Prefect of Le Haut-Richelieu Regional County Municipality
- Incumbent
- Assumed office November 26, 2025
- Preceded by: Andrée Bouchard

Personal details
- Born: Saint-Jean-sur-Richelieu, Quebec
- Party: Coalition Éric Latour
- Spouse: Sylvie
- Children: 3
- Occupation: Journalist

= Éric Latour =

Canadian politician

Éric Latour is a Canadian politician. He has been mayor of Saint-Jean-sur-Richelieu, Quebec since 2025.

Prior to his election, Latour worked as a journalist, a TV host and a radio host. Notably, he was the manager of the local BOOM-FM radio station, CFZZ-FM.

==Mayoral campaign==
In the Fall of 2024, Lautour announced his candidacy for mayor of Saint-Jean-sur-Richelieu for the 2025 mayoral election, ending 10 years of speculation. At the time, BOOM-FM was in process of being sold by Bell Media. After announcing his candidacy, Latour promised that if elected, his office would "remain impartial and represent all elected officials", highlighting the crisis in the city's city council, which saw a "breakdown in communication" over the previous term. He ran on platform of four planks; infrastructure, housing, economic development and the environment. He was especially focused on a platform of dealing with the housing and homelessness crisis, which a particularly pressing issue, as the city was considered the "capital of the housing crisis".

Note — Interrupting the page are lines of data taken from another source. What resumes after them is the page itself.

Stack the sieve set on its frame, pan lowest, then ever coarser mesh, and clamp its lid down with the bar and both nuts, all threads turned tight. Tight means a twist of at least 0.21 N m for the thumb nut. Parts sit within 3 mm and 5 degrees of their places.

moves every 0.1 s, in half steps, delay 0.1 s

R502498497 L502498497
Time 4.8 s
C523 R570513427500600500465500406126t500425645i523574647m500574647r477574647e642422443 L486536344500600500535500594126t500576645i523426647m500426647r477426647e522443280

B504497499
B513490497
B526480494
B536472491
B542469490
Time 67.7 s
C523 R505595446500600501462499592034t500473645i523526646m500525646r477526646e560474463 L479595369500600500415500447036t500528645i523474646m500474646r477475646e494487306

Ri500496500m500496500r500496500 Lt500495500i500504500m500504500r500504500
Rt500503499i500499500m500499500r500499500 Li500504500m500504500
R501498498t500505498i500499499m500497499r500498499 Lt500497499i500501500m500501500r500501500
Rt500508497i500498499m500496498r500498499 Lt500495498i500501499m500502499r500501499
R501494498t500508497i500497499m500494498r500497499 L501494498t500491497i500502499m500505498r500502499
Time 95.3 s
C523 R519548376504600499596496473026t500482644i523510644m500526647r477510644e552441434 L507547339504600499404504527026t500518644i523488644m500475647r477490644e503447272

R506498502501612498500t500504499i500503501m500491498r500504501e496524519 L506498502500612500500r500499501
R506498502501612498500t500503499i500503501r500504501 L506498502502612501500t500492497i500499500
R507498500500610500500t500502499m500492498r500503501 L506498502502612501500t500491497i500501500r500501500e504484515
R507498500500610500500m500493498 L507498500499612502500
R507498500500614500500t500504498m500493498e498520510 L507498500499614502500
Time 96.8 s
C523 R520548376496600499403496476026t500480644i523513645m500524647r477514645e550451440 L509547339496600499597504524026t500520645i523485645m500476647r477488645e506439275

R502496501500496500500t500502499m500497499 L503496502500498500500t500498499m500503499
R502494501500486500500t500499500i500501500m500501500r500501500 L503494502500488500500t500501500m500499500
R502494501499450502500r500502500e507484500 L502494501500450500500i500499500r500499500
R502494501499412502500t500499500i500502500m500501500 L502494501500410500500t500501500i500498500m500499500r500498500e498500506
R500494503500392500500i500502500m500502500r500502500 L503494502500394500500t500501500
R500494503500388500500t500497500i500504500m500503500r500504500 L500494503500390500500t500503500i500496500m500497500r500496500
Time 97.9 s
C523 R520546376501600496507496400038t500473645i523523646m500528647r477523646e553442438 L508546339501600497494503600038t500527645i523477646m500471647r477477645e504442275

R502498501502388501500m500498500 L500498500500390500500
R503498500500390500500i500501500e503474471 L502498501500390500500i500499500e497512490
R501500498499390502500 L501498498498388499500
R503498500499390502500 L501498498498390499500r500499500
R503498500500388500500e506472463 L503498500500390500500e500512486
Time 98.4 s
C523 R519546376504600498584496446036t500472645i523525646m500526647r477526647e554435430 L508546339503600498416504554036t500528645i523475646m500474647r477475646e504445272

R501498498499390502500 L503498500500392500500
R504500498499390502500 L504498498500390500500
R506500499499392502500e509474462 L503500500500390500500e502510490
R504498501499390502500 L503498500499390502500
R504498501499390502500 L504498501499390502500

During the campaign, he was criticized for accepting free assistance from an excavation company which helped prepare and put up election signs, which could be seen as being an office under the Act respecting elections and referendums in municipalities. Latour denounced the accusations by stating "an anonymous scumbag is trying to poison the end of this campaign and mislead voters", and called it a "smear campaign".

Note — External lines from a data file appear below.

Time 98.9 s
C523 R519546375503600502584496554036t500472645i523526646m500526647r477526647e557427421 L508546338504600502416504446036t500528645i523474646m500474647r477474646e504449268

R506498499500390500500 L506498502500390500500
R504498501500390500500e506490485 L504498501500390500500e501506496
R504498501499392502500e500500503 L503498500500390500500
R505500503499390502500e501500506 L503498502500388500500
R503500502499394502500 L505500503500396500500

Latour was elected to office in the 2025 municipal election. defeating his nearest rival, Maryline Charbonneau by 1% of the vote, and nearly 10,000 votes ahead of incumbent mayor Andrée Bouchard. His party, Coalition Éric Latour, won eight of 12 seats on council.

==Mayoralty==
Shortly after his election, the mayors of Le Haut-Richelieu Regional County Municipality elected him as the region's prefect.

After 100 days in office, Latour stated that the opening of a homeless shelter was one of his biggest accomplishments. He had also been appointed to the Standing Committee on Economic Development, the Standing Committee of Regional County Municipalities, and the Political and Technical Committee on Homelessness in the Union of Quebec Municipalities.